The international liquidity position, or net reserves, grew by $2.3-billion to $43.1-billion, largely reflecting the bank's activity in the market.



Gold reserves climbed by $146-million after the gold price increased by $40 per fine ounce in October.

The continuous strengthening of the rand against the US dollar has prompted calls for more aggressive intervention in the foreign exchange market in an effort to mop up the excess offer of dollars flowing into the local bond market.

The Minister of Finance, Pravin Gordhan, has on several occasions said Treasury would help the Reserve Bank to buy reserves if and where it is possible.

Treasury's contribution to the foreign exchange reserves has declined in the past months, however.

The foreign deposits received account, which is Treasury's foreign exchange account at the Reserve Bank, fell by $125-million to $4.2-billion.

Investec economist Kgotso Radira said this could be related to the Reserve Bank's engagement in the swap market.

The bank's forward position increased by more than $2-billion to $3.1-billion, thanks partly to the inflows from the Japanese takeover of Didata to the value of R24.4-billion.

Radira said the forward positions would probably increase as the Reserve Bank stepped up its intervention, given the rand's expected strength after the US Federal Reserve announced its second round of quantitative easing late on Wednesday.

The rand strengthened to below R6.80 against the dollar after the announcement.

However, any talks of a fixed exchange rate still seem far off.

At a conference on monetary policy and fiscal stability on Thursday, Reserve Bank governor Gill Marcus warned that the crisis in the euro area had shown that having a fixed exchange rate mechanism did not imply that a country's international competitiveness was automatically maintained.

"Fixing a nominal exchange rate does not imply real exchange rate stability," Marcus said. "This is a well-known fact, but generally forgotten by the proponents of a fixed exchange rate, including those in SA who view it as the silver bullet to solve the country's problems."

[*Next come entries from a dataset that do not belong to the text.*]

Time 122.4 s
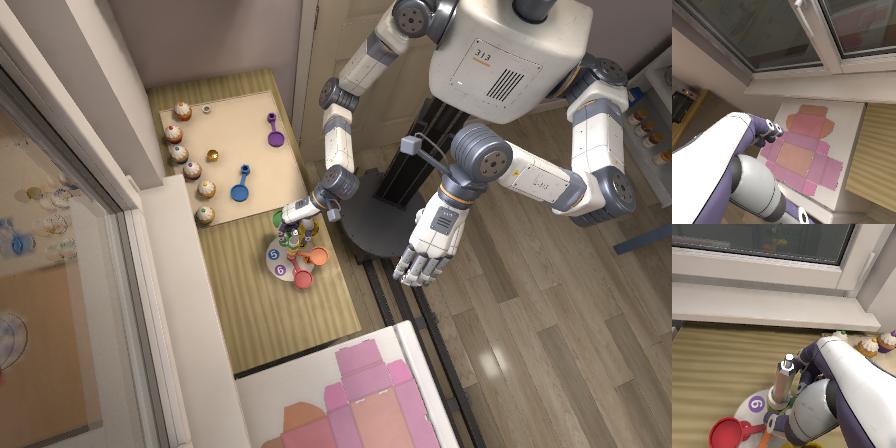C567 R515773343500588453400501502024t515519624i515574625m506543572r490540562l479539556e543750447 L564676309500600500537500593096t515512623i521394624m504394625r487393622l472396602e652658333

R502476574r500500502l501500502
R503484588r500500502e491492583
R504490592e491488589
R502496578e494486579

The costs of intervention in the foreign exchange market have been mentioned as an inhibiting factor.

It contributed to the R1.2-billion loss that the Reserve Bank suffered in the 2009-10 financial year.

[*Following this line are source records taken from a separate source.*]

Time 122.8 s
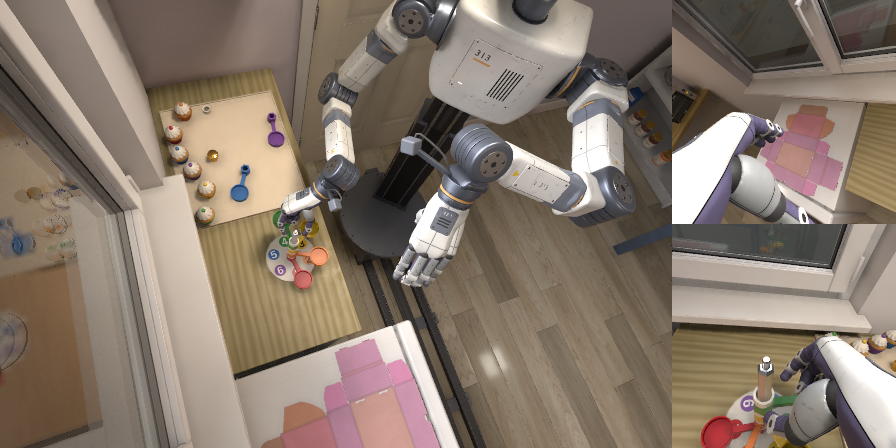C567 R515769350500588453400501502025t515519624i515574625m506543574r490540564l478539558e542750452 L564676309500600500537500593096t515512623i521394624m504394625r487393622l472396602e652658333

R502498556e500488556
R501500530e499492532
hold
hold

Desmond Lachman, a professor of economics at Georgetown University in Washington, said at the same conference that cost should not be a reason not to engage in the foreign exchange market.

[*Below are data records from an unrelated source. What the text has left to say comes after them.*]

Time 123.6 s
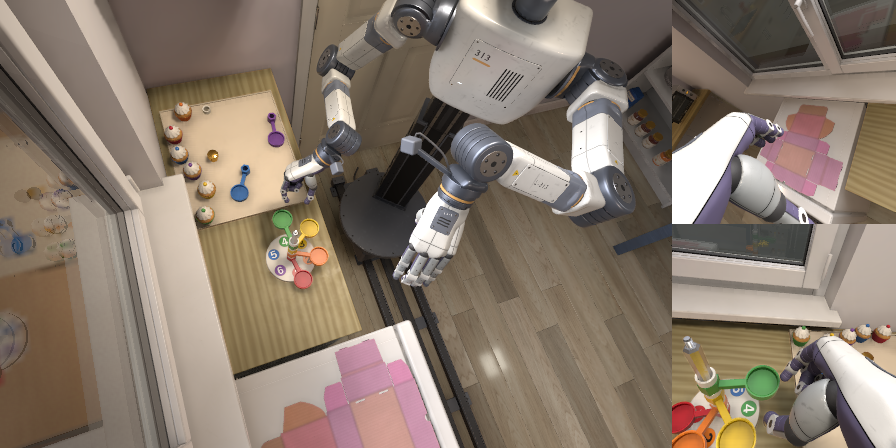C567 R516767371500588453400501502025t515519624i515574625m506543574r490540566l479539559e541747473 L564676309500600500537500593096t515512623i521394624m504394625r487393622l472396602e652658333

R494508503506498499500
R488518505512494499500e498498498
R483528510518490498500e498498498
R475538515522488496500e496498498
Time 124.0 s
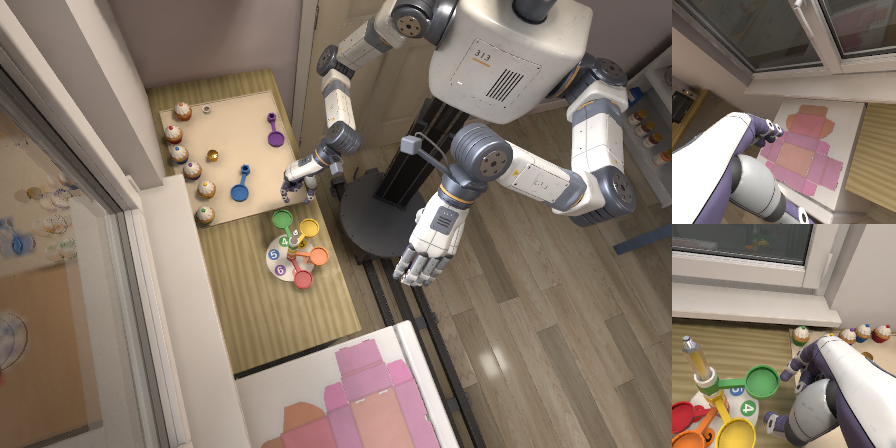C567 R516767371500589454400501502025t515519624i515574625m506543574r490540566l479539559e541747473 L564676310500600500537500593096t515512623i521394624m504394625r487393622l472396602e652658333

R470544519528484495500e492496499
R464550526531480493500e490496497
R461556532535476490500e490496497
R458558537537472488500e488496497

The real reason why the Reserve Bank would want to be targeting a certain exchange rate to limit volatility was to get a better performance on inflation and better performance on economic growth.

"If you smooth and reduce the volatility of the currency, you are not going to be able to stop the movements on the trend, but you are going to be able to prevent the currency from becoming overly strong and being overly weak," Lachman said.

But the strong rand also offered a window of opportunity as SA could build its reserves for less, he said.

No comments:

Post a Comment

Have your say!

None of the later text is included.